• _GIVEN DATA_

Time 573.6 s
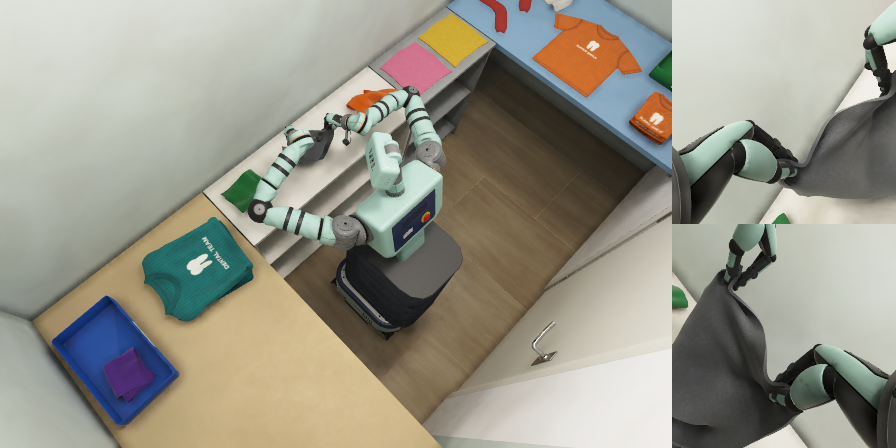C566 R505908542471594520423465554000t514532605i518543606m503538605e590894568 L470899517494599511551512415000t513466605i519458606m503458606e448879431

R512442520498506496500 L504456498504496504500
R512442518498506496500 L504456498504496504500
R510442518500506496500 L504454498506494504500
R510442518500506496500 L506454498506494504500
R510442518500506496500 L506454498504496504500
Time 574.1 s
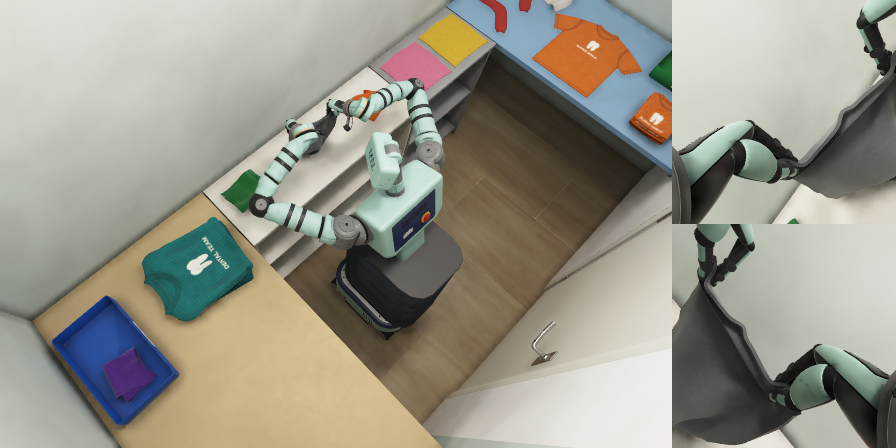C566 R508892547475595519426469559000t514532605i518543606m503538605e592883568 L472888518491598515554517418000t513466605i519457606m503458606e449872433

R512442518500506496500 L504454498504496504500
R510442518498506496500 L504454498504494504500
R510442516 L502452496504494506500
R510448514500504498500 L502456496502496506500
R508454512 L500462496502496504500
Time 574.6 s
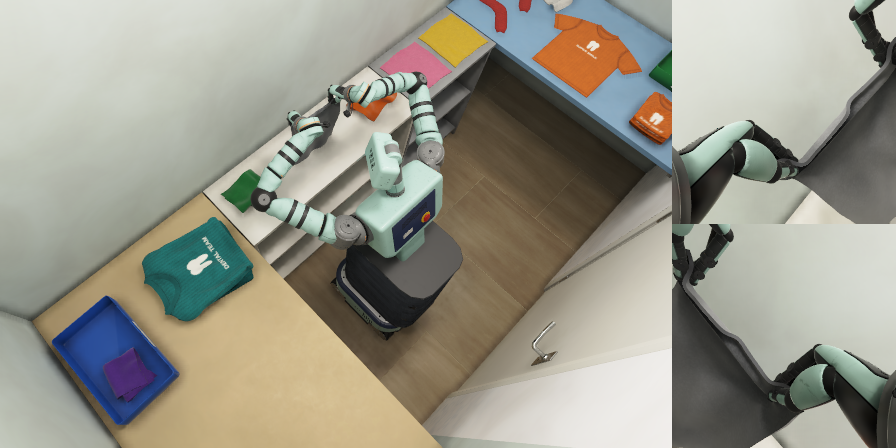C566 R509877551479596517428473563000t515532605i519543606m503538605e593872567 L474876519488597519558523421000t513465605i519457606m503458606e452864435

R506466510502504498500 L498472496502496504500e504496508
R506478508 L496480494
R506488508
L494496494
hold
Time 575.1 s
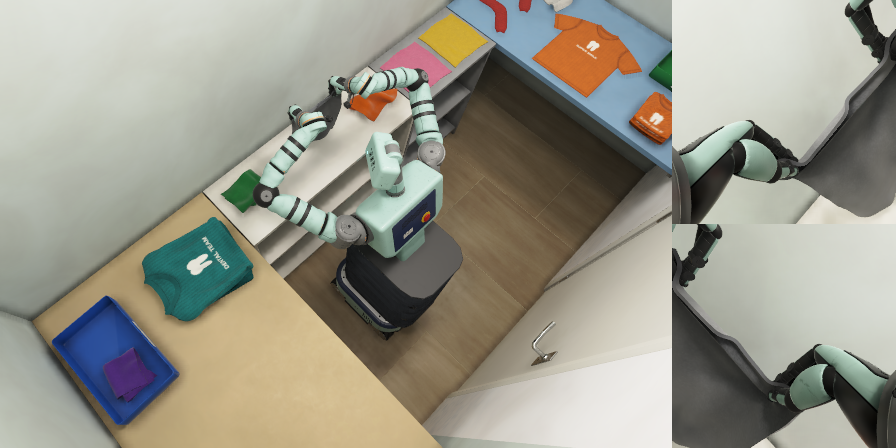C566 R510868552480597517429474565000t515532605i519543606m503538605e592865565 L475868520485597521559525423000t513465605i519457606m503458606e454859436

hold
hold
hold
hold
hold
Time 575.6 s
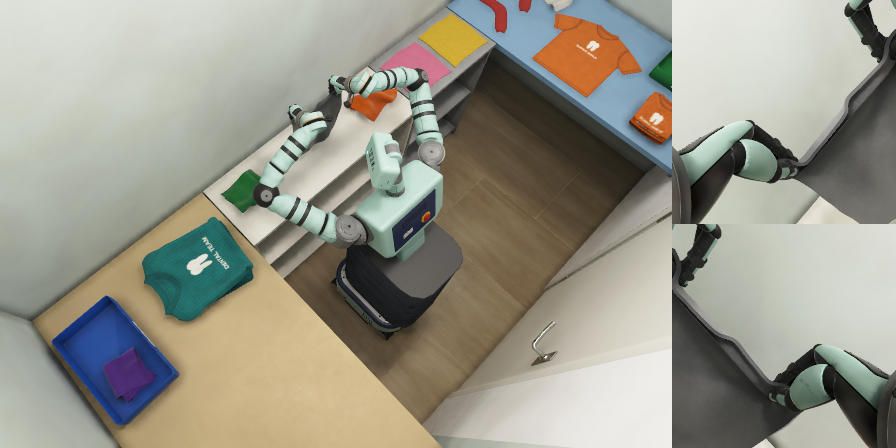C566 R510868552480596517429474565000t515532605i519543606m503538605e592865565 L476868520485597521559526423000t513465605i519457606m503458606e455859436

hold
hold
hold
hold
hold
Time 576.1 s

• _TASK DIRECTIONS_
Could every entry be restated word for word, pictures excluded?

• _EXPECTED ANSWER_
Time 573.6 s
C566 R505908542471594520423465554000t514532605i518543606m503538605e590894568 L470899517494599511551512415000t513466605i519458606m503458606e448879431

R512442520498506496500 L504456498504496504500
R512442518498506496500 L504456498504496504500
R510442518500506496500 L504454498506494504500
R510442518500506496500 L506454498506494504500
R510442518500506496500 L506454498504496504500
Time 574.1 s
C566 R508892547475595519426469559000t514532605i518543606m503538605e592883568 L472888518491598515554517418000t513466605i519457606m503458606e449872433

R512442518500506496500 L504454498504496504500
R510442518498506496500 L504454498504494504500
R510442516 L502452496504494506500
R510448514500504498500 L502456496502496506500
R508454512 L500462496502496504500
Time 574.6 s
C566 R509877551479596517428473563000t515532605i519543606m503538605e593872567 L474876519488597519558523421000t513465605i519457606m503458606e452864435

R506466510502504498500 L498472496502496504500e504496508
R506478508 L496480494
R506488508
L494496494
hold
Time 575.1 s
C566 R510868552480597517429474565000t515532605i519543606m503538605e592865565 L475868520485597521559525423000t513465605i519457606m503458606e454859436

hold
hold
hold
hold
hold
Time 575.6 s
C566 R510868552480596517429474565000t515532605i519543606m503538605e592865565 L476868520485597521559526423000t513465605i519457606m503458606e455859436

hold
hold
hold
hold
hold
Time 576.1 s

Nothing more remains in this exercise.